What Else Do You Need to Consider?
The two key components of a high performance data tier - ultra-high throughput, scalable RDBMS and high performance, scalable analytic datastore - need to be designed from the ground up for interoperability. Data will move across these engines at high frequencies and in large volumes, and that traffic needs to be reflected in the products' core architectures. Also, to the degree that a "front-end" RDBMS component is capable of performing common enrichment operations (de-normalization, pre-aggregation, de-duplication and other useful transformations), data can be moved into the analytic "back-end" quickly and efficiently. Finally, to the degree that the components in your data tier support a common data language (i.e., SQL), you'll build applications more quickly and maintain them more easily and cost effectively.
Summary
High velocity transactional systems will soon find a home in many IT portfolios. By their nature, high velocity systems require a data tier that delivers extremely high throughput, ACID transactions, high scalability and built-in fault tolerance. That data tier must also support a wide range of real-time and historical analytics. My advice is to break the problem into at least two parts - high velocity and deep analytics - and implement an infrastructure that excels at addressing each of these needs in separate but integrated ways.
About the author:
Dr. Michael Stonebraker is CTO of VoltDB, Inc. (www.voltdb.com). He has been a pioneer of data base research and technology for more than a quarter of a century. He was the main architect of the INGRES relational DBMS, and the object-relational DBMS, POSTGRES. These prototypes were developed at the University of California at Berkeley where Stonebraker was a Professor of Computer Science for 25 years. More recently at M.I.T. he was a co-architect of the Aurora/Borealis stream processing engine, the C-Store column-oriented DBMS, and the H-Store transaction processing engine. Currently, he is working on science-oriented DBMSs and search engines for accessing the deep web. He is a founder of six venture-capital backed startups, which commercialized these prototypes. Presently he is also a co-founder of VoltDB, Inc., SciDB and Goby.com.

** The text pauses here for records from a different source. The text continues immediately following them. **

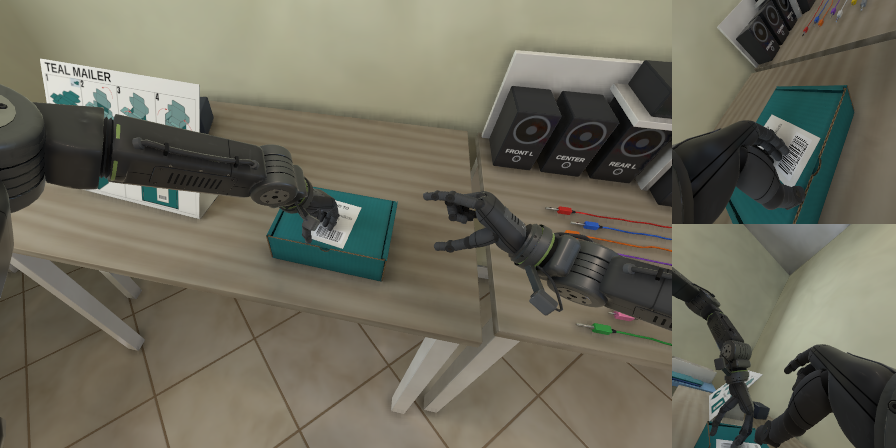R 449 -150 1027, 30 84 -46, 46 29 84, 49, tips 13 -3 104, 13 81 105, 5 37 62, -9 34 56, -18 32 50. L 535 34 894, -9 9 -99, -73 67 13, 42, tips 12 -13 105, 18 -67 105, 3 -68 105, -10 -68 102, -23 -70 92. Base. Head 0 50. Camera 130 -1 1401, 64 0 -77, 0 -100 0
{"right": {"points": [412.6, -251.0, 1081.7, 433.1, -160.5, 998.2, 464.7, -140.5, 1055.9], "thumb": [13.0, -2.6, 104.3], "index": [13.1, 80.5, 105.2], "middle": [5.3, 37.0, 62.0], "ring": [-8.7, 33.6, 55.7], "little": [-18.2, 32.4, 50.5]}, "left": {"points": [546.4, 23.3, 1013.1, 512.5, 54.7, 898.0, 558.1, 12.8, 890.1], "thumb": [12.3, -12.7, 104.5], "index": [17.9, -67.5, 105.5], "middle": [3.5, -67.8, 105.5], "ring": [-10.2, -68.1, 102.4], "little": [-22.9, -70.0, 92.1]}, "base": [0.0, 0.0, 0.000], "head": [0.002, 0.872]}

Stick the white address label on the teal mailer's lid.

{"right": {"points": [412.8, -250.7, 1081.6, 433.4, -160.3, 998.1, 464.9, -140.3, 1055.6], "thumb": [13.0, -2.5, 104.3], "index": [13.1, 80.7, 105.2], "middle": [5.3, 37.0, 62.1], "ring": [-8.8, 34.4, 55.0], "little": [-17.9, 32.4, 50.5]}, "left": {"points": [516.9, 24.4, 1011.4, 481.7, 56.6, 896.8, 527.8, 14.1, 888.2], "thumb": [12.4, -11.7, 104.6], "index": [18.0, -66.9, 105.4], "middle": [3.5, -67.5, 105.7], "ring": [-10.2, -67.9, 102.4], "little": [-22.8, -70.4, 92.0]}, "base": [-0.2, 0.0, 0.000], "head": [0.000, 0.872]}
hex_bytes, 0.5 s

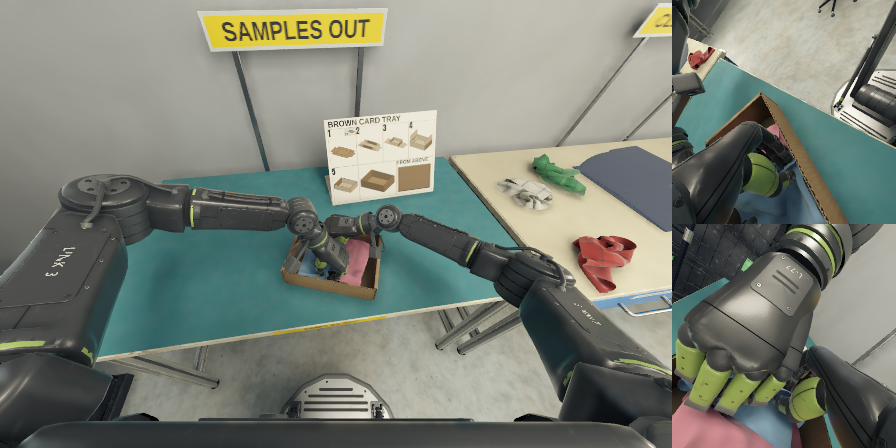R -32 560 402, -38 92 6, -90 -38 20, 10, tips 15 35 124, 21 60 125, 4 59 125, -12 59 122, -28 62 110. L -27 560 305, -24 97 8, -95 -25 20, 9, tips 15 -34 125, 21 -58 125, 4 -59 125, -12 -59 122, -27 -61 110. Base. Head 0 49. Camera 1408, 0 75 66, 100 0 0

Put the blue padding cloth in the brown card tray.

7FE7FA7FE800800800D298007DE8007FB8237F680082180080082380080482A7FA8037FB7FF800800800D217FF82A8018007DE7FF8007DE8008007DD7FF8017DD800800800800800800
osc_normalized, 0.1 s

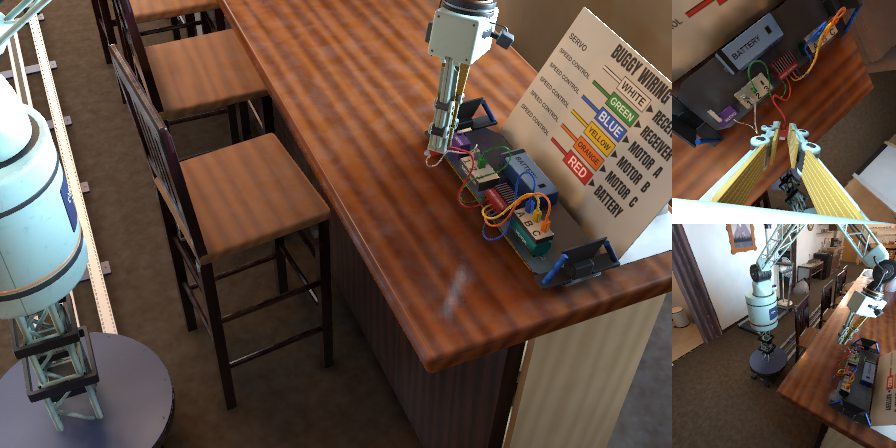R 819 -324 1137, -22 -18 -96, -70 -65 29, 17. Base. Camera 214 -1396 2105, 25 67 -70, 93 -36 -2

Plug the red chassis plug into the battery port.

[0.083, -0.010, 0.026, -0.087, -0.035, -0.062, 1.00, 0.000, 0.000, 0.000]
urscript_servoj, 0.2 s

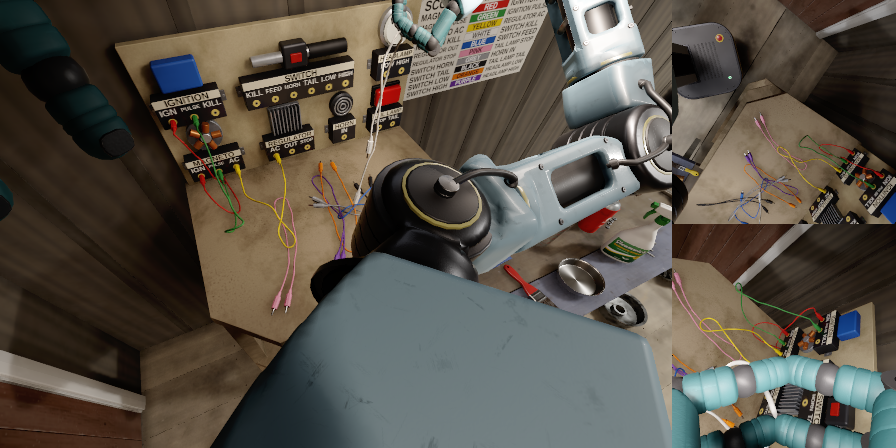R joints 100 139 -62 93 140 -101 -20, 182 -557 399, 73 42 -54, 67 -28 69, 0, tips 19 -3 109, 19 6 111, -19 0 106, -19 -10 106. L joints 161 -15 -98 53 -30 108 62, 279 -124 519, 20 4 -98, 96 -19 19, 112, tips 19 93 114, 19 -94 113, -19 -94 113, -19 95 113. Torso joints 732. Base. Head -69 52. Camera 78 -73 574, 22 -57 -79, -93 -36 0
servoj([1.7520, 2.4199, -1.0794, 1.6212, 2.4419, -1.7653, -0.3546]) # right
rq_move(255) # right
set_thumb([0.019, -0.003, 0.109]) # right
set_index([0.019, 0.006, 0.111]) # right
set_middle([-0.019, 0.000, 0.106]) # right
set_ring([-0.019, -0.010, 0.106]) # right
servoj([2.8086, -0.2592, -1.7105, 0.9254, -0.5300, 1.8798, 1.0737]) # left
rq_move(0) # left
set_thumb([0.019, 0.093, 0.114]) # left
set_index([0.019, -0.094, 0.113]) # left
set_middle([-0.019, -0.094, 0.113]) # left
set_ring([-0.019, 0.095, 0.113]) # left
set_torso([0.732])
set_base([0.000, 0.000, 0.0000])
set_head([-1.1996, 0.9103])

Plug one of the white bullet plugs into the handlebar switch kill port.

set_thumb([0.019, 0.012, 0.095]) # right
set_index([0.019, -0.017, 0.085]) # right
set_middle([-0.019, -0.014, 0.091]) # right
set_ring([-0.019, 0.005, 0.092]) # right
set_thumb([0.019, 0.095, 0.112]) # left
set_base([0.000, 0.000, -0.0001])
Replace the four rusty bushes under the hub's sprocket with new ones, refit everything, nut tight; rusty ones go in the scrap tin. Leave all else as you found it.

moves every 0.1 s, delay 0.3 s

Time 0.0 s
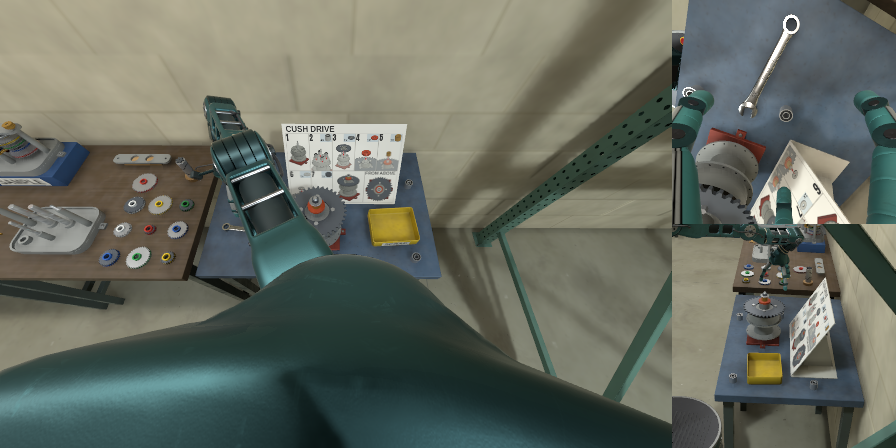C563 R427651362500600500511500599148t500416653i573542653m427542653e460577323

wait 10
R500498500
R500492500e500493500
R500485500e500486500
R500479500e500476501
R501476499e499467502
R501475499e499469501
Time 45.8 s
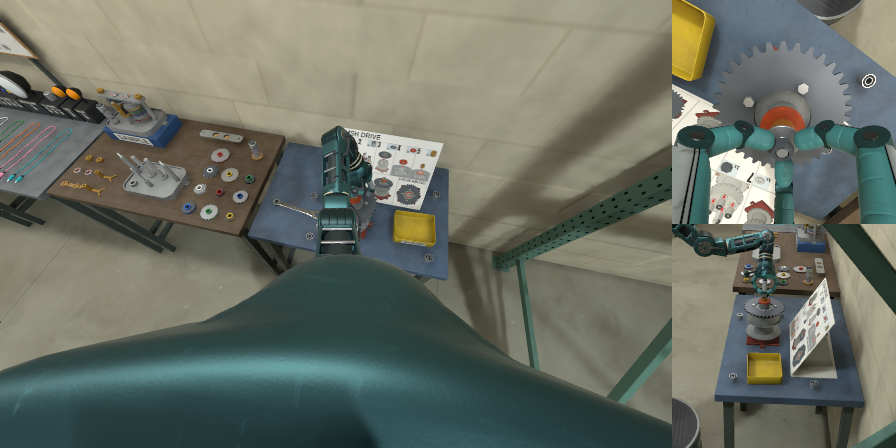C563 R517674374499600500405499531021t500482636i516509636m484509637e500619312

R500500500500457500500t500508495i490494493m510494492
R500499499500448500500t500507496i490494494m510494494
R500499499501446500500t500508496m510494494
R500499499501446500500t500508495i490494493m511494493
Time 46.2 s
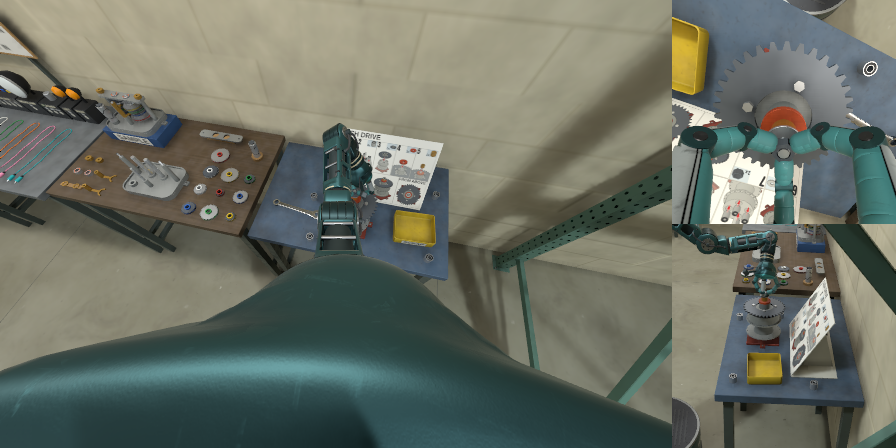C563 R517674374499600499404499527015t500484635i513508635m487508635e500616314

Professor Stonebraker is the author of scores of research papers on data base technology, operating systems and the architecture of system software services. He was awarded the ACM System Software Award in 1992, for his work on INGRES. Additionally, he was awarded the first annual Innovation award by the ACM SIGMOD special interest group in 1994, and was elected to the National Academy of Engineering in 1997. He was awarded the IEEE John Von Neumann award in 2005, and is presently an adjunct professor of Computer Science at M.I.T.